Optimization 5: Functional Options → Direct Map in Go

Slow / non-idiomatic concurrent cache

var cache sync.Map   // fine, but type assertions on every access
func Get(k int) int {
    if v, ok := cache.Load(k); ok { return v.(int) } // interface boxing + assert
    v := compute(k); cache.Store(k, v); return v
}

Optimized for read-mostly with RWMutex + typed map

var (
    mu    sync.RWMutex
    cache = map[int]int{}            // no boxing, no assertions
)
func Get(k int) int {
    mu.RLock(); v, ok := cache[k]; mu.RUnlock()
    if ok { return v }
    v = compute(k)
    mu.Lock(); cache[k] = v; mu.Unlock()
    return v
}

Benchmark

sync.Map read (boxed)        ~ 40 ns/op
RWMutex + typed map read     ~ 25 ns/op

sync.Map shines for disjoint-key-per-goroutine workloads; for shared read-mostly state, a typed map under RWMutex avoids boxing.


Optimization 6: Kill the Stampede

Slow

func Get(id string) (*User, error) {
    if u, ok := cache.Get(id); ok { return u, nil }
    return fetchUser(id)            // every concurrent miss hits the DB
}

Optimized

var g singleflight.Group
func Get(id string) (*User, error) {
    if u, ok := cache.Get(id); ok { return u, nil }
    v, err, _ := g.Do(id, func() (any, error) { return fetchUser(id) })
    if err != nil { return nil, err }
    return v.(*User), nil
}

Benchmark (1000 concurrent requests, cold key)
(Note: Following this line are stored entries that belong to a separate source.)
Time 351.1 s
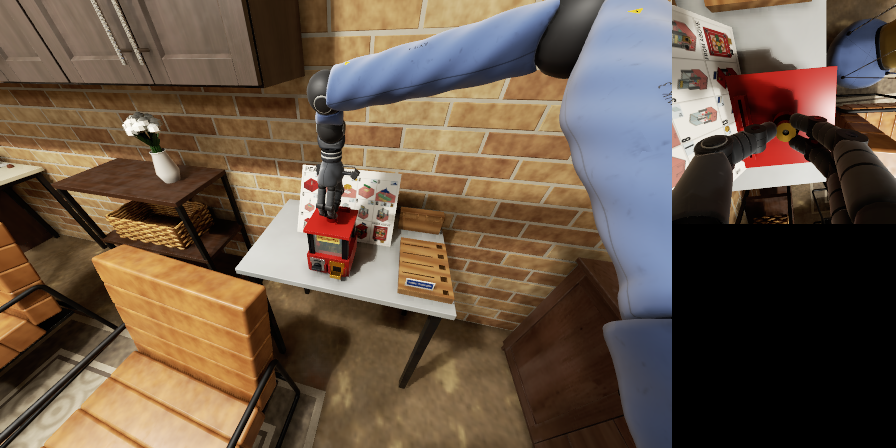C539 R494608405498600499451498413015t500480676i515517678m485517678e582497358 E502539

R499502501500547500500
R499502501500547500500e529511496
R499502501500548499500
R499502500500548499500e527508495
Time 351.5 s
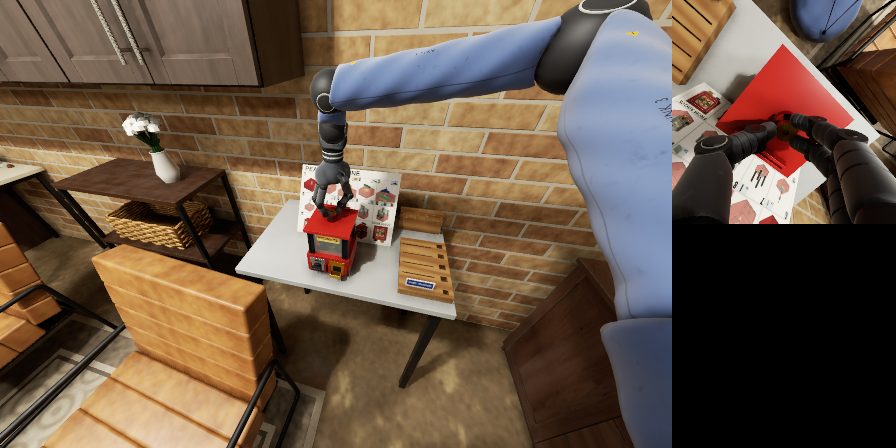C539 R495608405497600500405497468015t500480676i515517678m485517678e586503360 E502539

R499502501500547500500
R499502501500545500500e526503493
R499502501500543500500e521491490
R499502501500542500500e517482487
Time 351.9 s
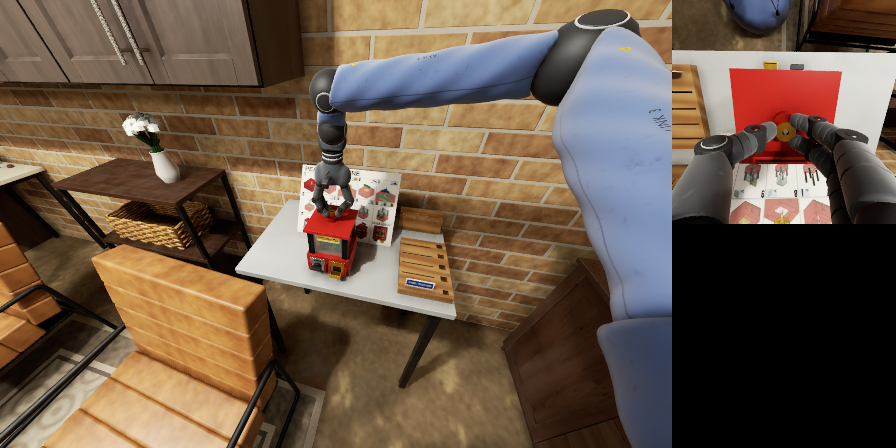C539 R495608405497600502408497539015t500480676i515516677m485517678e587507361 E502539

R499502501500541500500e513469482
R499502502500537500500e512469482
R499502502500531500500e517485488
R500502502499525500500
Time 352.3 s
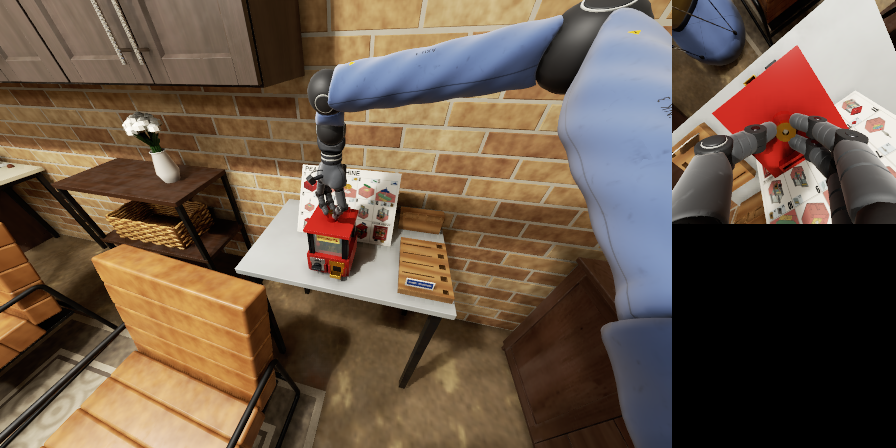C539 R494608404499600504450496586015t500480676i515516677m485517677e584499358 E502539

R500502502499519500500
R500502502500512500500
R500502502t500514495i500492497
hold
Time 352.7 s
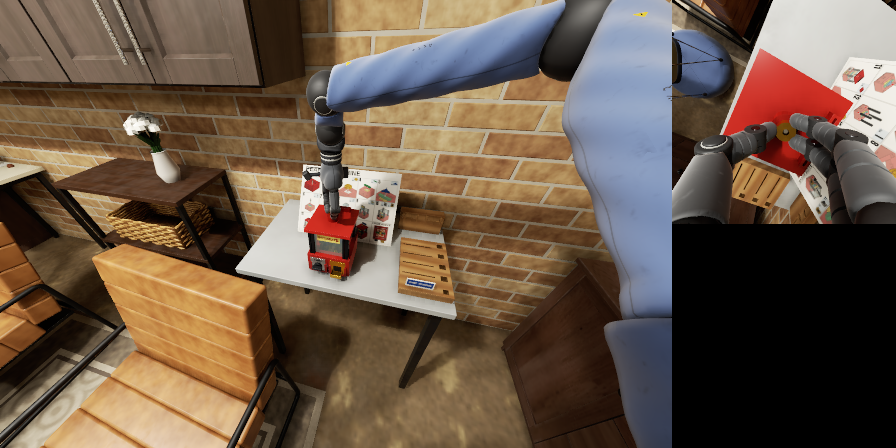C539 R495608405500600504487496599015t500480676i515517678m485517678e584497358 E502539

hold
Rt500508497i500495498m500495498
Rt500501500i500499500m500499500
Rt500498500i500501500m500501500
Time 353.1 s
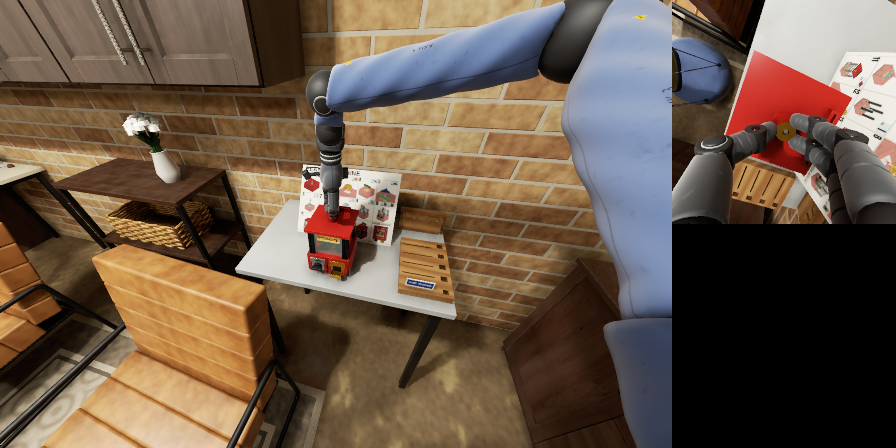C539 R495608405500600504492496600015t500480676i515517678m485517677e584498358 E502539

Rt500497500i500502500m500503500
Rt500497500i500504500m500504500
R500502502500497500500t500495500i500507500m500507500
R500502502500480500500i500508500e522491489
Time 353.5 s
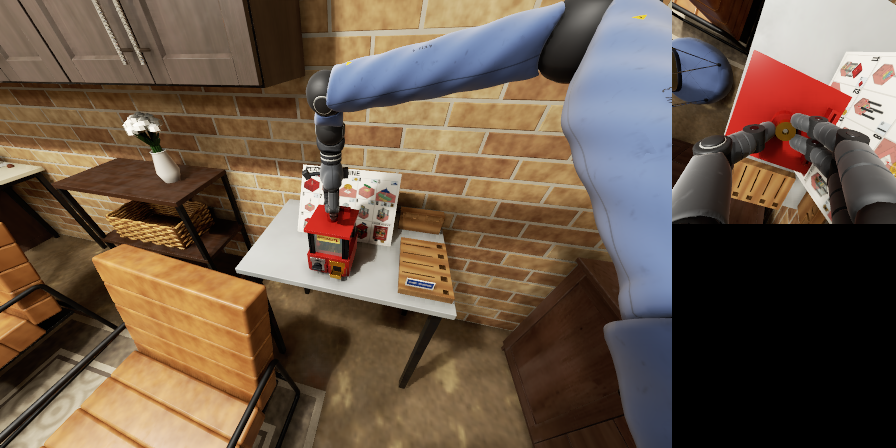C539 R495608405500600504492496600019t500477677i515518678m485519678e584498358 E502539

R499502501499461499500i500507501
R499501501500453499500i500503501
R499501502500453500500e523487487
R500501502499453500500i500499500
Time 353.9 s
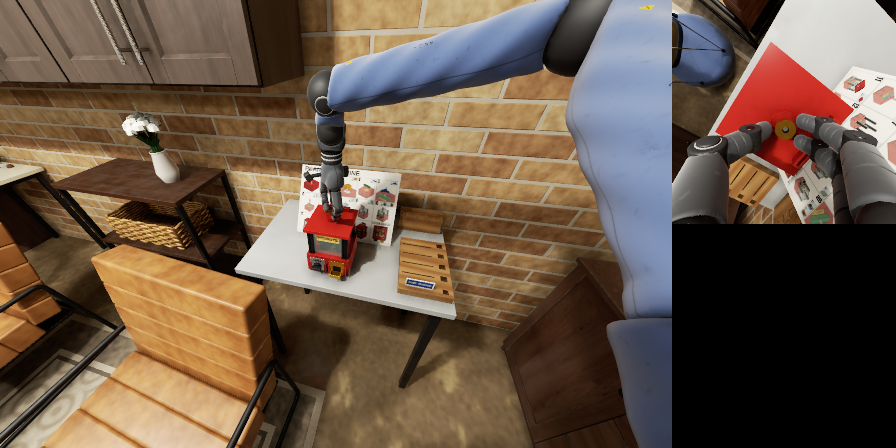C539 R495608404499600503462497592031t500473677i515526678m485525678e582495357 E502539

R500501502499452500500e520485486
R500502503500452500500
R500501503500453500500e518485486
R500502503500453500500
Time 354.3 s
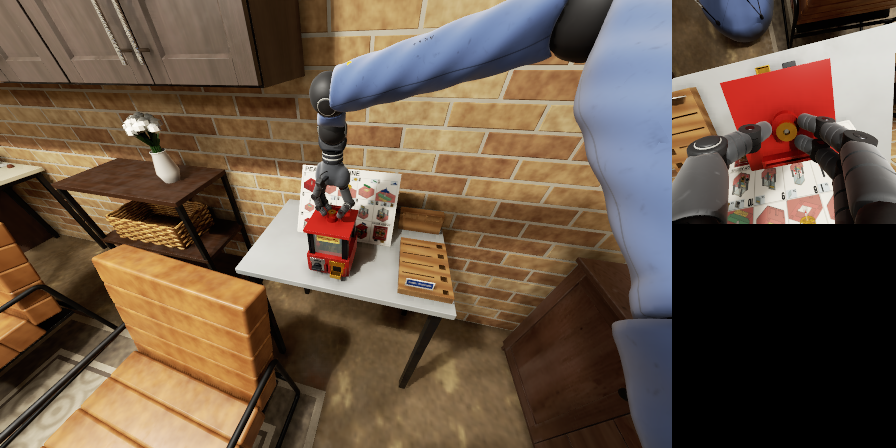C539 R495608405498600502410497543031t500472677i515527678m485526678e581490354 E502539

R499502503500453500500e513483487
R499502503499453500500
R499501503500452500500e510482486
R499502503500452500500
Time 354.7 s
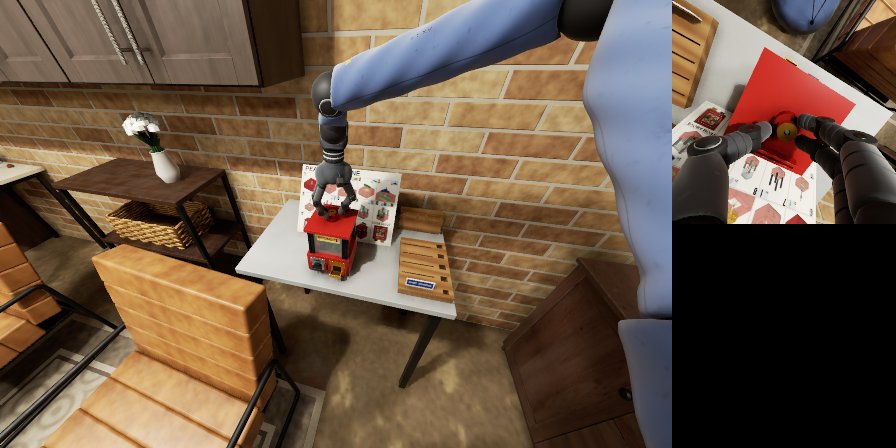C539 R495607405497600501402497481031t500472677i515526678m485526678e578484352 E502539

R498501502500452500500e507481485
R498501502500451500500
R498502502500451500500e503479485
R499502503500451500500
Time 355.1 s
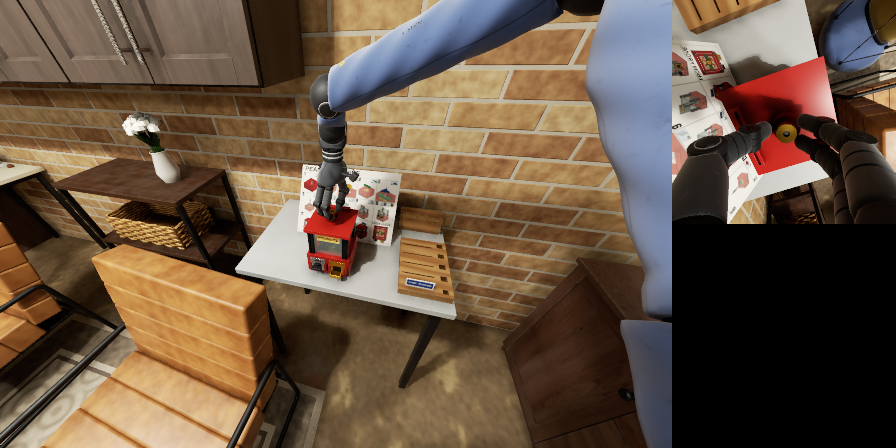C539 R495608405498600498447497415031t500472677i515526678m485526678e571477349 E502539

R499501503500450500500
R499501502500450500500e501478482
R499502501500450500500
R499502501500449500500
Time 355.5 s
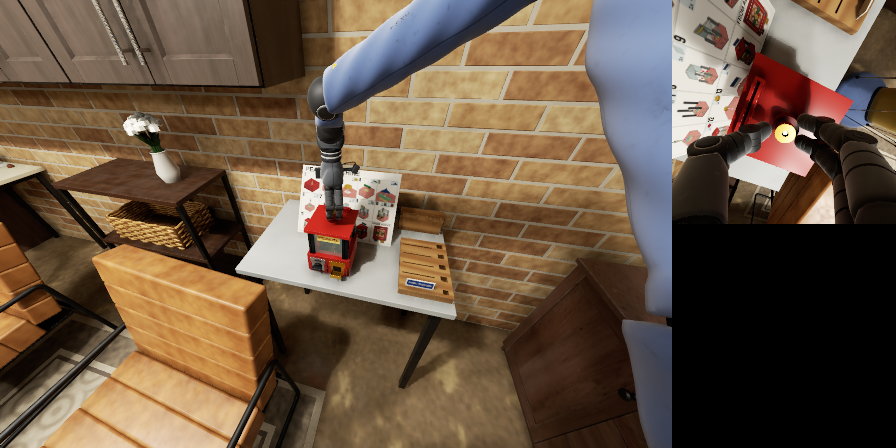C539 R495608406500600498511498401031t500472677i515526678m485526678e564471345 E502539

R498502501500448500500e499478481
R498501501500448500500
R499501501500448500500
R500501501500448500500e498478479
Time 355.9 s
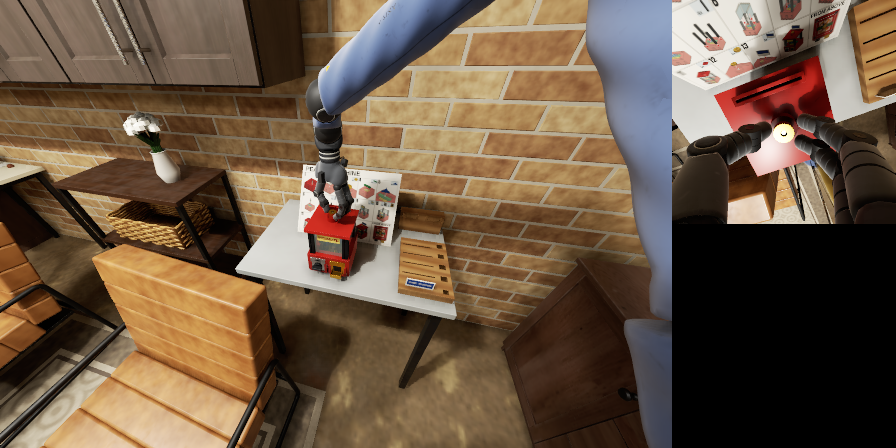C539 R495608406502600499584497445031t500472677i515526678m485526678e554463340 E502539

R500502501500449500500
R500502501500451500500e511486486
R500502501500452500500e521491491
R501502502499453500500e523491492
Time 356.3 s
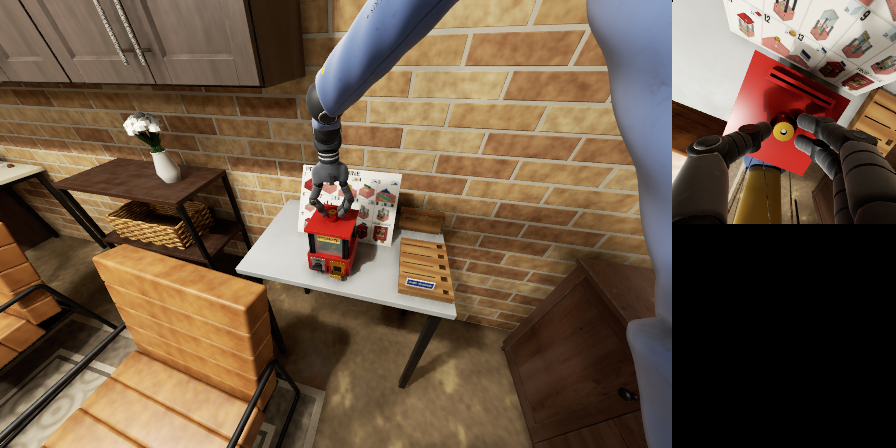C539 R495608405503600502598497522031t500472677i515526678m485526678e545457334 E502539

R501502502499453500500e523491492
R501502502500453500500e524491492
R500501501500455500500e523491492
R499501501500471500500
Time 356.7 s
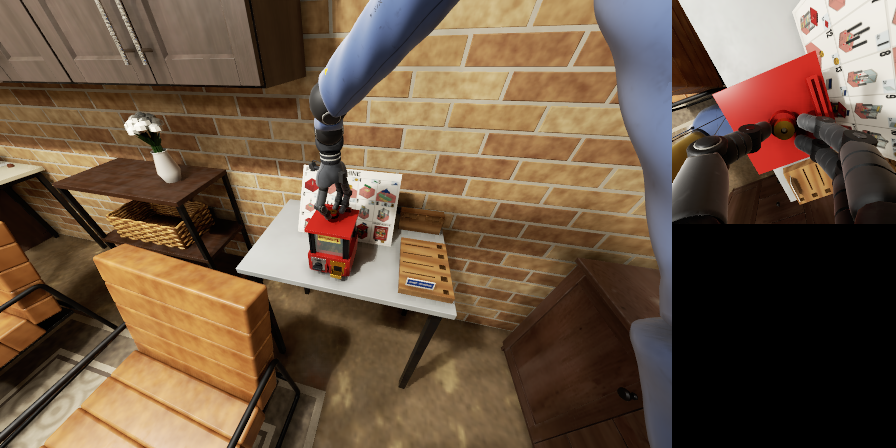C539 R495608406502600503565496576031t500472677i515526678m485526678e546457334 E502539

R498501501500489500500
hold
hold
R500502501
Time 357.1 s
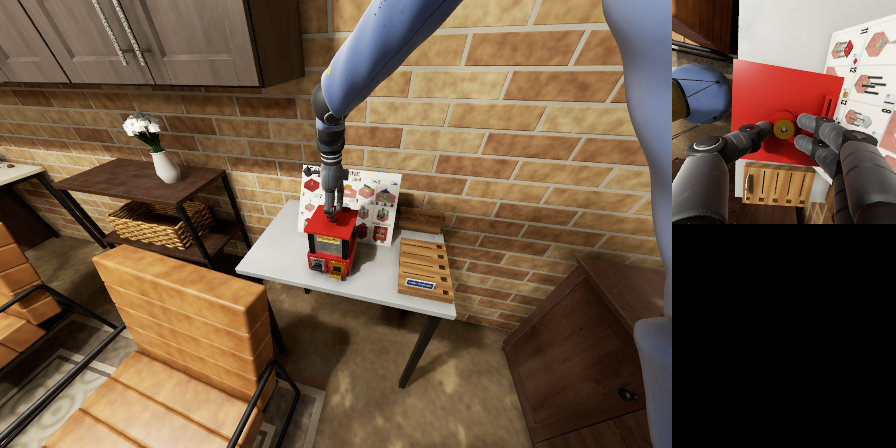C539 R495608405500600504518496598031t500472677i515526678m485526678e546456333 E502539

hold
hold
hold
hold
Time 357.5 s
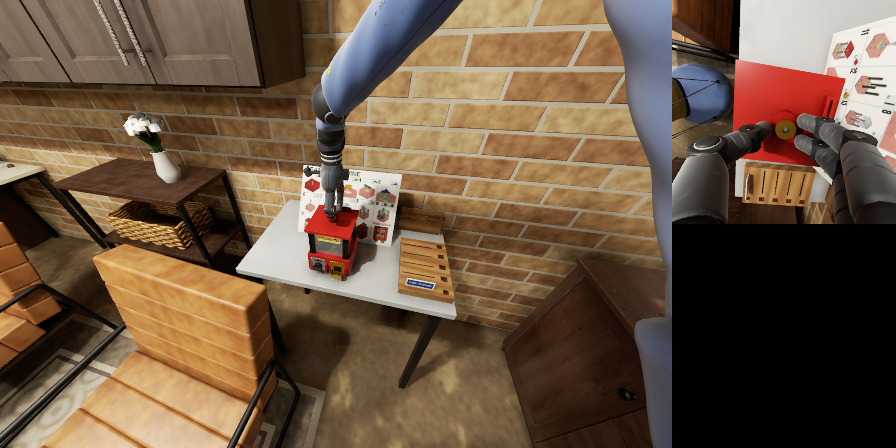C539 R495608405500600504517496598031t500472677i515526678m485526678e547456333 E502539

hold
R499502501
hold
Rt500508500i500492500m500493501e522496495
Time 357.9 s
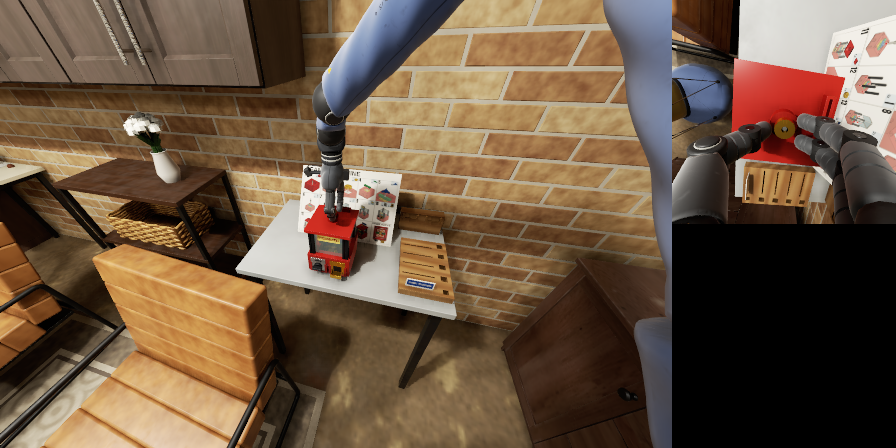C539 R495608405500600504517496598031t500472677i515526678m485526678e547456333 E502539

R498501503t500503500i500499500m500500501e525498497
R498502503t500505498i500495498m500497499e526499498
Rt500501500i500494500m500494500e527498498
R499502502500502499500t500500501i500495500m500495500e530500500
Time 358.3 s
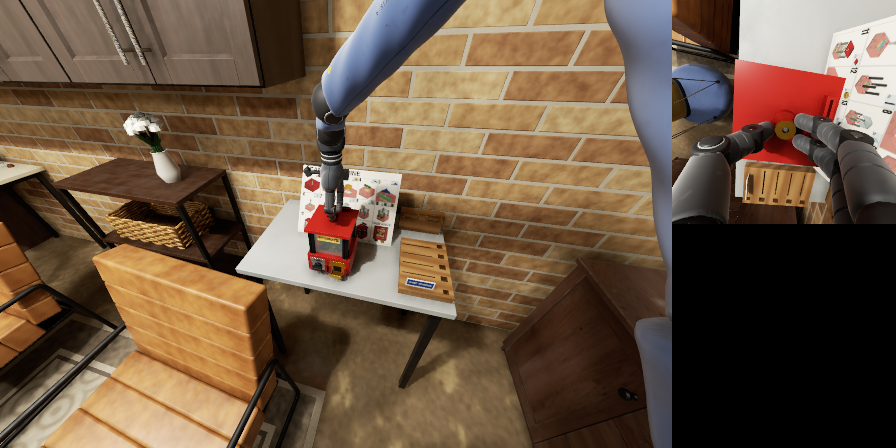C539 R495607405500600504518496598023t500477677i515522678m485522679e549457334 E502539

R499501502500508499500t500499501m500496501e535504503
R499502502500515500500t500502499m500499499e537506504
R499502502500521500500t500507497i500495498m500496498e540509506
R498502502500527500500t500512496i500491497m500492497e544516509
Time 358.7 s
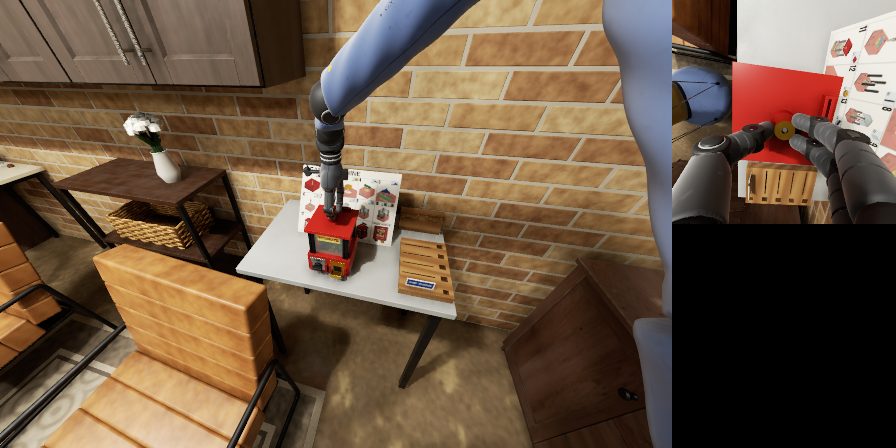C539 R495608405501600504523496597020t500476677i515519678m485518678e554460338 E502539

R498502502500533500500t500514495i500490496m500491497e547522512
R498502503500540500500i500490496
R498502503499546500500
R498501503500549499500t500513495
without singleflight    1000 backend calls
with singleflight          1 backend call

A single backend call instead of a thundering herd — the difference between a cache that protects the DB and one that amplifies load on it.


Optimization 7: Stale-While-Revalidate Instead of Block-on-Expiry

Slow

Cache<K, V> c = Caffeine.newBuilder()
    .expireAfterWrite(Duration.ofMinutes(1))   // on expiry, callers block on reload
    .build();

Optimized

LoadingCache<K, V> c = Caffeine.newBuilder()
    .refreshAfterWrite(Duration.ofMinutes(1))  // ONE thread refreshes async
    .expireAfterWrite(Duration.ofMinutes(10))  // hard backstop
    .build(loader);

Callers get the slightly-stale value instantly while one background thread refreshes — latency stays flat across expiry boundaries, and no herd forms.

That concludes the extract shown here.